La grève des agents pénitentiaires touche à sa fin. Il faut maintenant éviter les mises à l’écart, le harcèlement et les potentielles violences. Cela risque d’être compliqué, tant pour les grévistes que pour les non-grévistes.

Le Conseil central de surveillance pénitentiaire demande donc des mesures pour retrouver un bien-être dans les relations humaines. Des espaces de parole et d’écriture pour les détenus sont nécessaires pour pouvoir exprimer leur vécu. Il demande aussi que chaque gardien soit entendu par un psychologue ou un médecin du travail.

Que pensez-vous des recommandations du Conseil? Que comptez-vous faire pour faciliter leur mise en œuvre? Avez-vous des échos sur la récente reprise du travail dans les prisons?

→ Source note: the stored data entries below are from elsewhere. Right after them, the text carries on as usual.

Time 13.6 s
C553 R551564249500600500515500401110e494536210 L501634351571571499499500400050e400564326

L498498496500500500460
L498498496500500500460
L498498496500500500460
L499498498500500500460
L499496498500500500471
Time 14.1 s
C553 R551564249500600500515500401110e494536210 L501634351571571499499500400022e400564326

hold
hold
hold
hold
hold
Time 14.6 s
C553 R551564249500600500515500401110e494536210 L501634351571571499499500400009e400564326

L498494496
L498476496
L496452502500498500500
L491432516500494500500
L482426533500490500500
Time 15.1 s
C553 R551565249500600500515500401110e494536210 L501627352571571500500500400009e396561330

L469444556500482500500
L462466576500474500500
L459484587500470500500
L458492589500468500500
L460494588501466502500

Koen Geens, ministre : Le bien-être dans les relations humaines est crucial dans nos prisons. Les Communautés pourraient agir avec les directions locales pour la mise en place d’espaces de parole ou d’écriture.

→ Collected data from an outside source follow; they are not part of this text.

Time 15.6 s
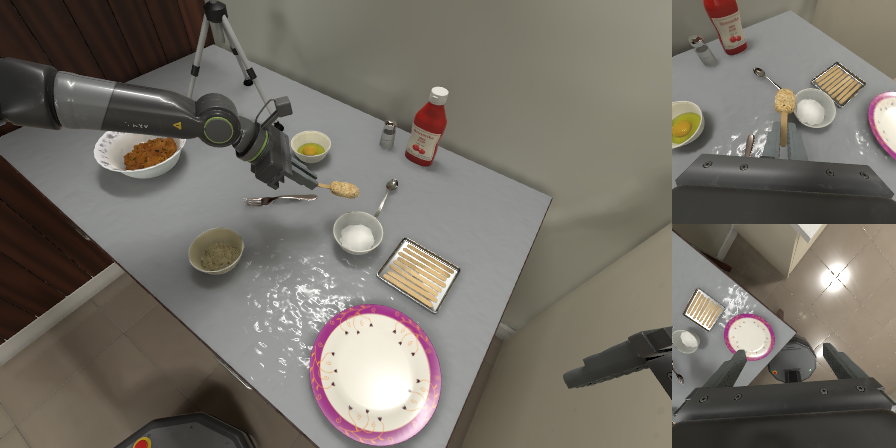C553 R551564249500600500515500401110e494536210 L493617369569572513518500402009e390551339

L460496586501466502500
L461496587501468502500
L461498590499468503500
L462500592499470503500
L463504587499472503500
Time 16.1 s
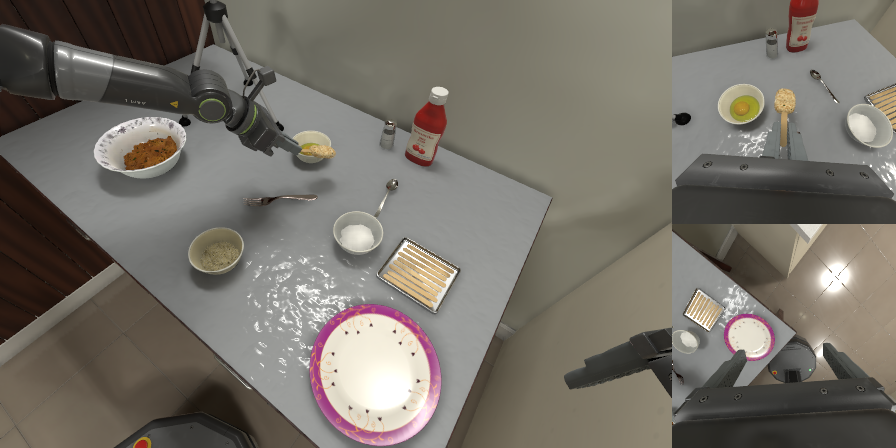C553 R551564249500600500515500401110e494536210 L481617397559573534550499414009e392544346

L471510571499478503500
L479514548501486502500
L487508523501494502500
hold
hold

Dans chaque établissement, il existe une “équipe locale de soutien”; chaque agent peut y faire appel. L’équipe est composée de psychologues, d’assistants sociaux et d’agents pénitentiaires formés à l’écoute ou la déontologie. Les agents peuvent aussi faire appel au conseiller “bien-être”.

Aucun problème majeur n’a été relayé lors de la reprise du travail, sans doute parce qu’il fut progressif. Chaque établissement a prévu un espace de parole lors d’un comité de concertation de base. Les deux établissements les plus touchés ont souhaité, lors du comité de concertation, un membre de la cellule “bien-être” du président.

Gilles Vanden Burre (Ecolo-Groen): Il est positif qu’aucun incident grave n’ait été déploré. Pour le reste, nous en suivons l’évolution.

 

Question orale posée en commission de la Justice le 22 juin 2016.